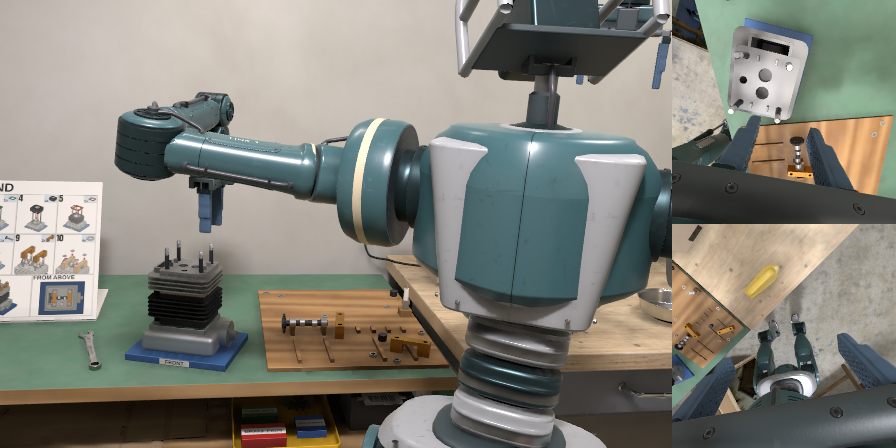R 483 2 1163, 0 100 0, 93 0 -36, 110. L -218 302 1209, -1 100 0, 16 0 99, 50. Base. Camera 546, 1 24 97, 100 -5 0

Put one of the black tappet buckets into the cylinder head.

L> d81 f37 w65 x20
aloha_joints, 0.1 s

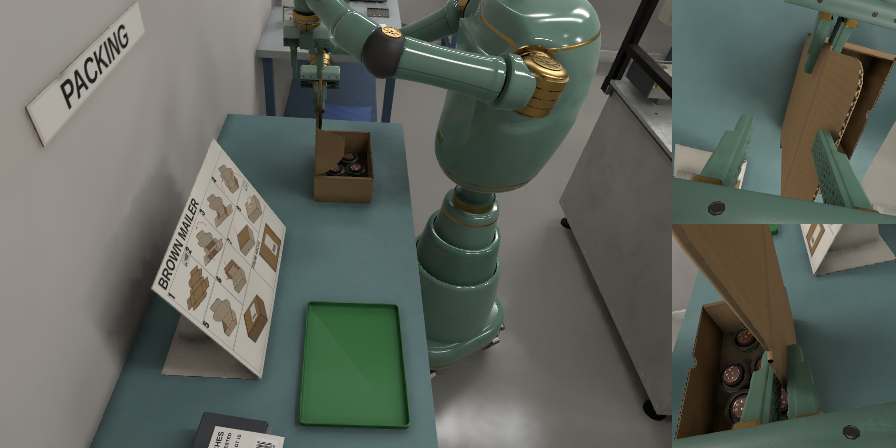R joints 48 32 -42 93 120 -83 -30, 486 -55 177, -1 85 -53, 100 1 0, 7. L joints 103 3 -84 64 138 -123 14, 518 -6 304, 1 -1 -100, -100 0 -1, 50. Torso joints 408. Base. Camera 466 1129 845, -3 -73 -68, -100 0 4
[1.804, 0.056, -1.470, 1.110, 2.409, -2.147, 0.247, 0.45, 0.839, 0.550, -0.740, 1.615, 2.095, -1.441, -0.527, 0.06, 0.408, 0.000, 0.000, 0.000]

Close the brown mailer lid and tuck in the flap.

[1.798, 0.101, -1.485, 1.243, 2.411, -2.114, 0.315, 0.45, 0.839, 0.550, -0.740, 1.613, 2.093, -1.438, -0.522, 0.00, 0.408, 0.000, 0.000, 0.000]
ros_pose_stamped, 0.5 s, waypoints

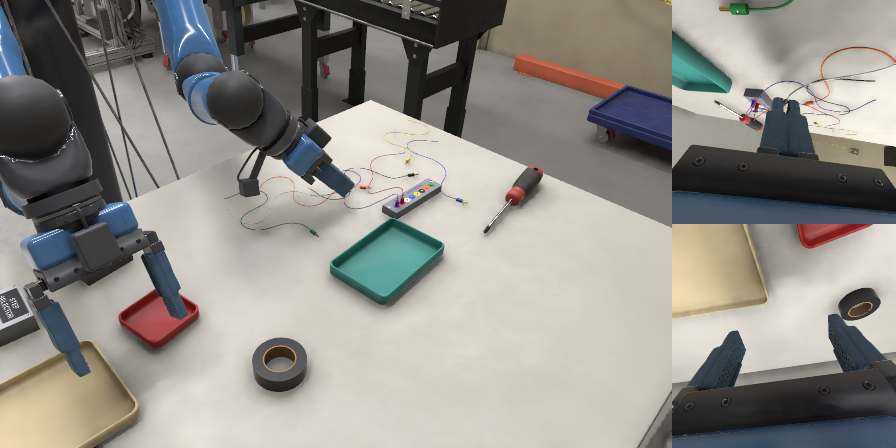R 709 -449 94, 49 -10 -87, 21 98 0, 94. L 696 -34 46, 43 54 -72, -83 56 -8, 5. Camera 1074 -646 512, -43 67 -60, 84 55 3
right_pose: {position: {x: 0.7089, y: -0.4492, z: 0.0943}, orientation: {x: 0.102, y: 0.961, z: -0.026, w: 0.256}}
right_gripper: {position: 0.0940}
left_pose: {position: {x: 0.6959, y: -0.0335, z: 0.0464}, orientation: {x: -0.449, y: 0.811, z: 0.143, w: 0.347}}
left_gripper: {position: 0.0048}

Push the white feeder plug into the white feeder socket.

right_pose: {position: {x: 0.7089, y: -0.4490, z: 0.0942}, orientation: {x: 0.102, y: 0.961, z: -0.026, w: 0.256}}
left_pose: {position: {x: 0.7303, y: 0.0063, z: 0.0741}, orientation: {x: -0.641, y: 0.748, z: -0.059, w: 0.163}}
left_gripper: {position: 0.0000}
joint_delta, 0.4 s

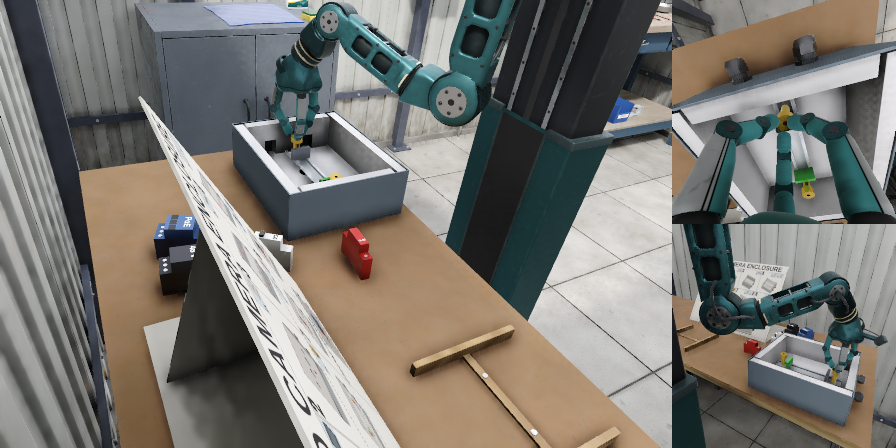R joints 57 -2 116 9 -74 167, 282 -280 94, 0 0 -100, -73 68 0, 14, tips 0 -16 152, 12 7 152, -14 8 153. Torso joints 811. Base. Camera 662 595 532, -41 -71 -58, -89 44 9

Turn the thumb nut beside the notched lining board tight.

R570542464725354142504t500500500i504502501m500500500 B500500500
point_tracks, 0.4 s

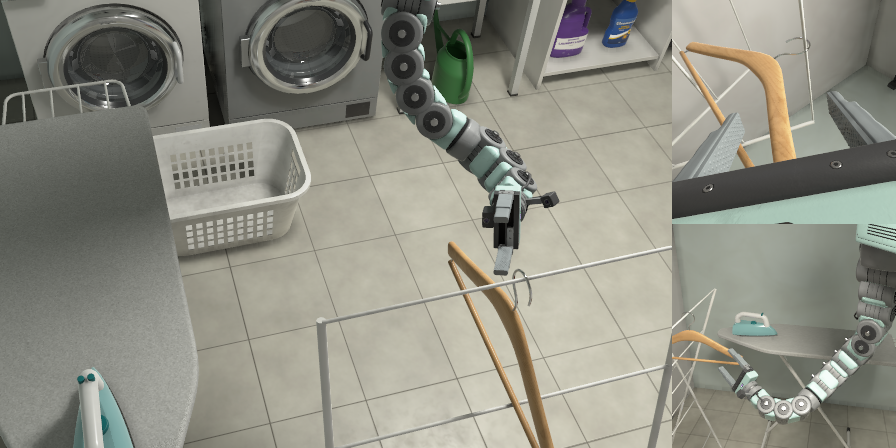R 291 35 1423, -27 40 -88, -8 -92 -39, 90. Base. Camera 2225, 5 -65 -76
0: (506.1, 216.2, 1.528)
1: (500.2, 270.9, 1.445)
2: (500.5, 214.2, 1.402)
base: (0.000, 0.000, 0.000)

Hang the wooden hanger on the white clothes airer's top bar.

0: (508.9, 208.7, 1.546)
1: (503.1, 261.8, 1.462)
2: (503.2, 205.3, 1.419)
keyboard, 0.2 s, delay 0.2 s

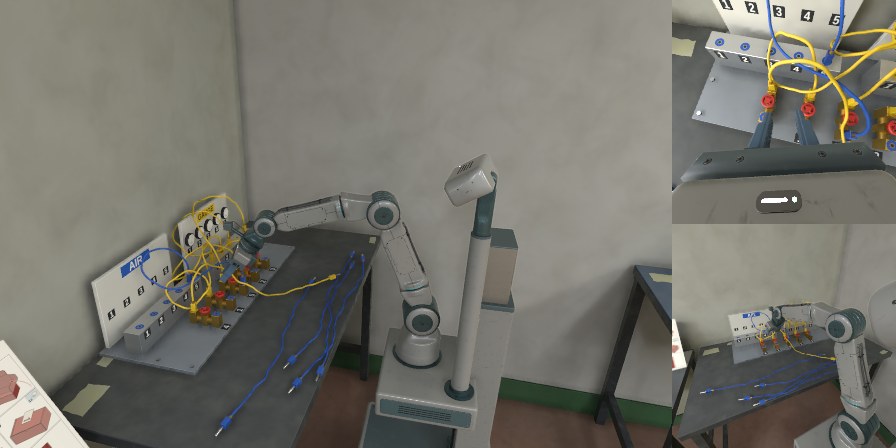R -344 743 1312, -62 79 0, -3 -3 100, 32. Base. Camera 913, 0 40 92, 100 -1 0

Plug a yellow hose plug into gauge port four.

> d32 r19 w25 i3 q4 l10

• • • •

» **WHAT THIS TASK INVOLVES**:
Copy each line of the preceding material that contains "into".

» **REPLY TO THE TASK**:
Put one of the black tappet buckets into the cylinder head.
Push the white feeder plug into the white feeder socket.
Plug a yellow hose plug into gauge port four.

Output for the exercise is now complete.